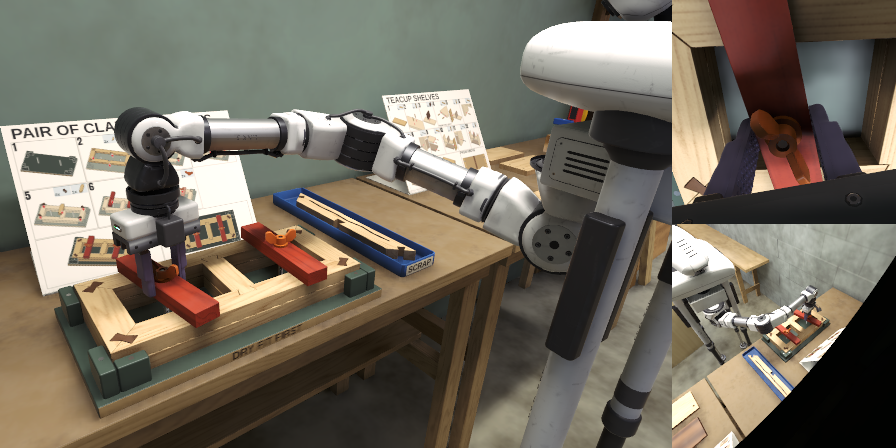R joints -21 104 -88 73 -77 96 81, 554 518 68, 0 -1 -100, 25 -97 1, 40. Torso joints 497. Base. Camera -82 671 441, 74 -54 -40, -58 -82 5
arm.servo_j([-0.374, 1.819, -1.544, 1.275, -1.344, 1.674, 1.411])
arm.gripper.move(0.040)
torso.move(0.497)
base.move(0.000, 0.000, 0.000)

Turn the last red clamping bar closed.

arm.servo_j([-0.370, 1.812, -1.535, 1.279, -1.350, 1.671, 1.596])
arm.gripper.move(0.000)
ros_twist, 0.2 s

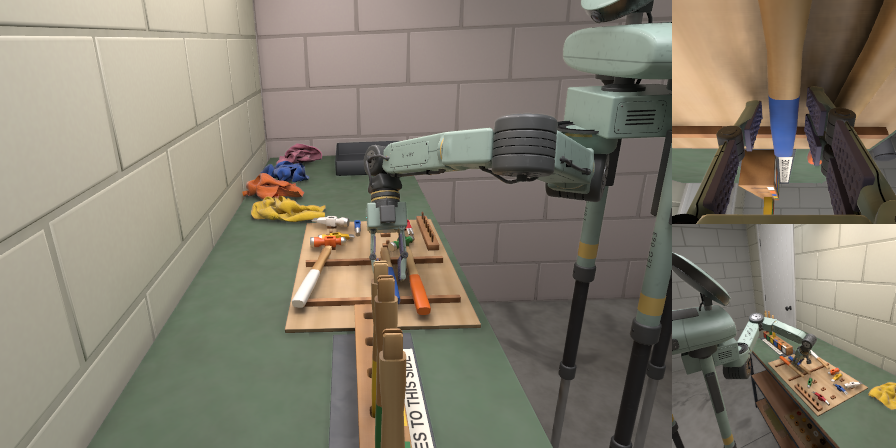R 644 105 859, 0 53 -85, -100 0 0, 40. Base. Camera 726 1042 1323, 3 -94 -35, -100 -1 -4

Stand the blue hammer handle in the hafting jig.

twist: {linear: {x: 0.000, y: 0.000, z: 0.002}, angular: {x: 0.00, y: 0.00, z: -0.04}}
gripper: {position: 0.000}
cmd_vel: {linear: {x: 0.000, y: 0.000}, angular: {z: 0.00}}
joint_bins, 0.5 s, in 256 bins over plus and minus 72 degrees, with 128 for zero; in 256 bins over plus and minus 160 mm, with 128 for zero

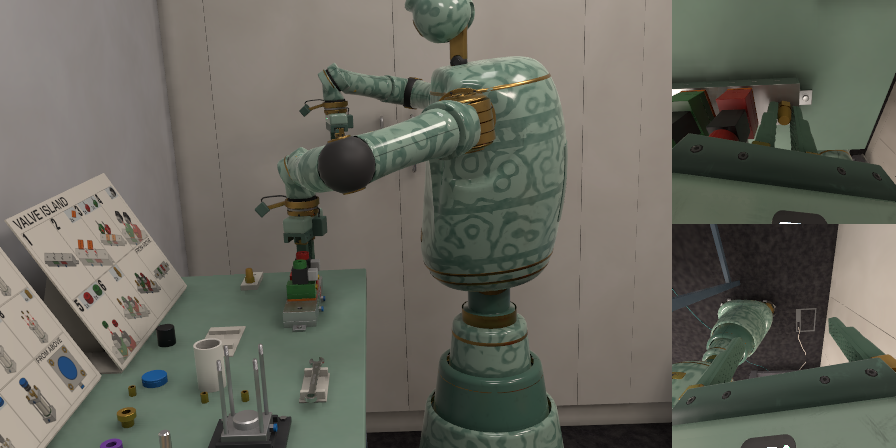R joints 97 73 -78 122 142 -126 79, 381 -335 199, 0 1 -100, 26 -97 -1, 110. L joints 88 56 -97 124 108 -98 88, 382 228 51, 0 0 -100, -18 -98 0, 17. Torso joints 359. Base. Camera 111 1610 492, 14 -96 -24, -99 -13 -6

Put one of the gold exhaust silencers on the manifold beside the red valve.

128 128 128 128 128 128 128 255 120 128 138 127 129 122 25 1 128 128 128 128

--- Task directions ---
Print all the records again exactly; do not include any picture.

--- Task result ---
R joints -21 104 -88 73 -77 96 81, 554 518 68, 0 -1 -100, 25 -97 1, 40. Torso joints 497. Base. Camera -82 671 441, 74 -54 -40, -58 -82 5
arm.servo_j([-0.374, 1.819, -1.544, 1.275, -1.344, 1.674, 1.411])
arm.gripper.move(0.040)
torso.move(0.497)
base.move(0.000, 0.000, 0.000)

Turn the last red clamping bar closed.

arm.servo_j([-0.370, 1.812, -1.535, 1.279, -1.350, 1.671, 1.596])
arm.gripper.move(0.000)
ros_twist, 0.2 s

R 644 105 859, 0 53 -85, -100 0 0, 40. Base. Camera 726 1042 1323, 3 -94 -35, -100 -1 -4

Stand the blue hammer handle in the hafting jig.

twist: {linear: {x: 0.000, y: 0.000, z: 0.002}, angular: {x: 0.00, y: 0.00, z: -0.04}}
gripper: {position: 0.000}
cmd_vel: {linear: {x: 0.000, y: 0.000}, angular: {z: 0.00}}
joint_bins, 0.5 s, in 256 bins over plus and minus 72 degrees, with 128 for zero; in 256 bins over plus and minus 160 mm, with 128 for zero

R joints 97 73 -78 122 142 -126 79, 381 -335 199, 0 1 -100, 26 -97 -1, 110. L joints 88 56 -97 124 108 -98 88, 382 228 51, 0 0 -100, -18 -98 0, 17. Torso joints 359. Base. Camera 111 1610 492, 14 -96 -24, -99 -13 -6

Put one of the gold exhaust silencers on the manifold beside the red valve.

128 128 128 128 128 128 128 255 120 128 138 127 129 122 25 1 128 128 128 128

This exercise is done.